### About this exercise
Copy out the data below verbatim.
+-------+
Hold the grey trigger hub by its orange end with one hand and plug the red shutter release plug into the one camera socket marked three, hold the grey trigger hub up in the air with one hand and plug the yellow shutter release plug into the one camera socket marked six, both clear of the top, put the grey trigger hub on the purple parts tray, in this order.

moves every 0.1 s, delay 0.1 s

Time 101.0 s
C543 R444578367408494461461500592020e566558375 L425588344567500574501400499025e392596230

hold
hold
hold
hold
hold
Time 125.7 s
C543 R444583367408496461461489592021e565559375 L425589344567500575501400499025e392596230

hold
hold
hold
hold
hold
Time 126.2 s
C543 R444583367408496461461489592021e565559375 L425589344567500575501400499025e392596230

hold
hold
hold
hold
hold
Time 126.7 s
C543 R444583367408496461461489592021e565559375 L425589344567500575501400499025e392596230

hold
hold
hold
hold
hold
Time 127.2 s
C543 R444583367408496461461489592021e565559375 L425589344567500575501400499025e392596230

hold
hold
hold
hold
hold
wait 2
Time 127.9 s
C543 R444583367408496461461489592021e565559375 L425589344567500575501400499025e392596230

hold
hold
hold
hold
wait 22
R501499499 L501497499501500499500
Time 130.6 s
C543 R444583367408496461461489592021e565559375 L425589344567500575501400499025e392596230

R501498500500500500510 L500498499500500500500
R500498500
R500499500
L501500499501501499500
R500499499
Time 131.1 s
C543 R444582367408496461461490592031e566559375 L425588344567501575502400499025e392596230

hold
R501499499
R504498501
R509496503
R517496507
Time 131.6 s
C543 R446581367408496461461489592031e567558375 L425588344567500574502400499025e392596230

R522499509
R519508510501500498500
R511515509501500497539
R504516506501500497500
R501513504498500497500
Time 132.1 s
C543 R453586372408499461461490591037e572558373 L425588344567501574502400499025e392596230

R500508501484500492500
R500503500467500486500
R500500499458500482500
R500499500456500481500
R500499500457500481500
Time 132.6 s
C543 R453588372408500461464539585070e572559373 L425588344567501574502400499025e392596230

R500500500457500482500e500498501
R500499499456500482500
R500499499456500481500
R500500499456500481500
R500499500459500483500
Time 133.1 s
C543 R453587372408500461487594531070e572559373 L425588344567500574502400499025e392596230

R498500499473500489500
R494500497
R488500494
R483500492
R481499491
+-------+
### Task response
Hold the grey trigger hub by its orange end with one hand and plug the red shutter release plug into the one camera socket marked three, hold the grey trigger hub up in the air with one hand and plug the yellow shutter release plug into the one camera socket marked six, both clear of the top, put the grey trigger hub on the purple parts tray, in this order.

moves every 0.1 s, delay 0.1 s

Time 101.0 s
C543 R444578367408494461461500592020e566558375 L425588344567500574501400499025e392596230

hold
hold
hold
hold
hold
Time 125.7 s
C543 R444583367408496461461489592021e565559375 L425589344567500575501400499025e392596230

hold
hold
hold
hold
hold
Time 126.2 s
C543 R444583367408496461461489592021e565559375 L425589344567500575501400499025e392596230

hold
hold
hold
hold
hold
Time 126.7 s
C543 R444583367408496461461489592021e565559375 L425589344567500575501400499025e392596230

hold
hold
hold
hold
hold
Time 127.2 s
C543 R444583367408496461461489592021e565559375 L425589344567500575501400499025e392596230

hold
hold
hold
hold
hold
wait 2
Time 127.9 s
C543 R444583367408496461461489592021e565559375 L425589344567500575501400499025e392596230

hold
hold
hold
hold
wait 22
R501499499 L501497499501500499500
Time 130.6 s
C543 R444583367408496461461489592021e565559375 L425589344567500575501400499025e392596230

R501498500500500500510 L500498499500500500500
R500498500
R500499500
L501500499501501499500
R500499499
Time 131.1 s
C543 R444582367408496461461490592031e566559375 L425588344567501575502400499025e392596230

hold
R501499499
R504498501
R509496503
R517496507
Time 131.6 s
C543 R446581367408496461461489592031e567558375 L425588344567500574502400499025e392596230

R522499509
R519508510501500498500
R511515509501500497539
R504516506501500497500
R501513504498500497500
Time 132.1 s
C543 R453586372408499461461490591037e572558373 L425588344567501574502400499025e392596230

R500508501484500492500
R500503500467500486500
R500500499458500482500
R500499500456500481500
R500499500457500481500
Time 132.6 s
C543 R453588372408500461464539585070e572559373 L425588344567501574502400499025e392596230

R500500500457500482500e500498501
R500499499456500482500
R500499499456500481500
R500500499456500481500
R500499500459500483500
Time 133.1 s
C543 R453587372408500461487594531070e572559373 L425588344567500574502400499025e392596230

R498500499473500489500
R494500497
R488500494
R483500492
R481499491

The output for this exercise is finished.